Another part of that puzzle is the lack of a proper over-ride for the transmission, which seems a bit headstrong. Thing is, we know that the VAG DSG can be sharper than a New York stand-up when it needs to be, so who knows why this one doesn’t want to play ball to the same extent. As it is, you can prod the tranny all you like and it’ll still change gears (up or down) when it damn well feels like it.
There’s one other factor playing against the Octavia RS as a track tool, and that’s the damn stability-control program. It seems really clumsy with both traction and stability control intervening early and without a whisker of finesse. You’re left with the impression that the mapping is pretty two-dimensional and slip or yaw in any amount equals intervention. Instantly. Maybe if you could turn the program off, we’d all get along, but unless there’s a switch I missed, that isn’t possible. Hell, even for road duties, the RS’s ESP is over the top. – DM
“Not one of the cars you’d expect to be a standout performer in track performance, but it really does deliver some surprising results. Probably its biggest downfall is a lack of a diff through some of the tighter sections because you’re really struggling with wheel spin on corner exit, which hurts the lap time. But it’s a good, fun car and it’s got really good driver input and feel. You’d just love it to have a proper LSD, it would improve the driving experience.”
“Simply clever? Yeah, in so many ways”
“An honest, sensible allround performer that lives to please”
“Love it as a car but on-limit handling ain’t its thing”
“Great package, although it’s a bit allergic to the ten-tenths stuff”
BFYB calculator isn’t kind to the gripped-up boxer, but the numbers add up for judges
KEEN students will know the new Subaru BRZ tS wears the same mechanical modifications as the Toyota 86 Performance Pack, namely larger Brembo brakes and retuned Sachs dampers. Why bring two of essentially the same car? Apart from giving each manufacturer a chance, the Subaru has one extra mod, the fitment of Michelin Pilot Sport 4 tyres.
The Toybaru ethos has always been about removing tyre grip to ensure accessible thrills and on the road the BRZ tS is certainly more tied down than any example before it. On track it’s a different story. At Winton the Subaru is a gem, retaining the playful attitude that makes these cars so enjoyable at the limit, but with a more stable base.
It could be difficult to predict just how far the Toyota would slide, its tyres checking out once their lateral grip limits had been exceeded, whereas the Subaru’s Michelins refused to give up completely, always allowing the driver some control, even when looking out the side windows. For track work, the grip-to-grunt ratio of the BRZ tS is spot-on in terms of driving enjoyment, as evidenced by its third-placed judges’ ranking.

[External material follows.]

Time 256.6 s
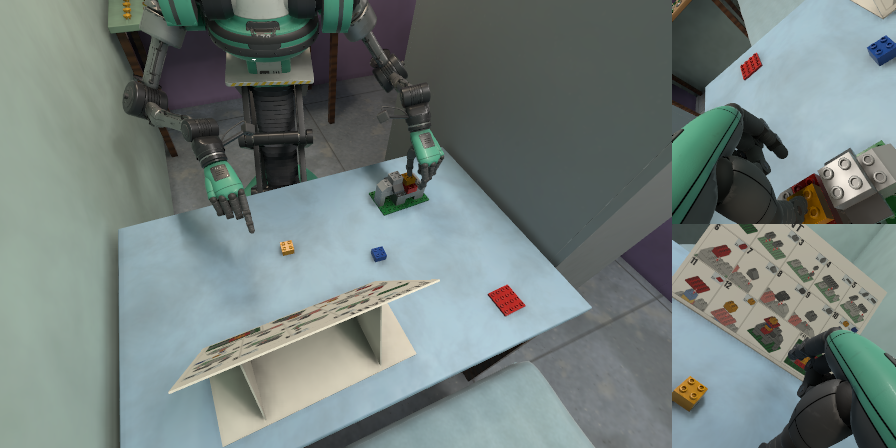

Against the clock, however, it was a different story. The benefit of those tyres is evident by the fact that the Subaru was 1.6sec quicker around Winton than the otherwise identical Toyota and it stopped more than six metres shorter, too. Nonetheless, a 1:41.20sec lap isn’t anything to get excited about when the event’s fastest machines were more than five seconds up the road.
Unfortunately, the extra traction wasn’t welcome either, as the 86 and BRZ often need a fair bit of wheelspin to keep their torque-lite boxer fours singing off the line. According to Luffy, the Subaru’s engine also felt tight, which meant the best it could manage was a lackadaisical 7.48sec to 100km/h and a 15.37sec quarter mile at 151.24km/h. Only the Suzuki was slower in a straight line.
Tie these figures to a relatively high $39,894 price tag and the BRZ tS was always going to struggle to make an impact on the BFYB formula. The similarly priced Hyundai i30 N and VW Golf GTI Original simply operated on a different performance plane thanks to their turbocharged engines.
However, while the Toybaru recipe isn’t one that’s going to be met with BFYB success, they’re never going to struggle to secure an invite, as there are few more enjoyable cars to fang around a racetrack. The BRZ and 86 can literally be thrashed all day without a hint of engine exertion or brake fade – they don’t even wear their tyres out! That said, the BRZ tS is so composed a few pounds of boost wouldn’t hurt and might just vault it a few places higher up the order. –
“It’s interesting when you compare it to the 86, the primary difference being the tyres, as you’re talking nearly two seconds worth of lap time. The tS takes the great platform and improves the grip level by 20 per cent so it doesn’t numb too many of the playful chassis’ characteristics. You can carry more rolling speed into a corner and know that mid-to-exit understeer that you potentially would normally get isn’t going to be there.”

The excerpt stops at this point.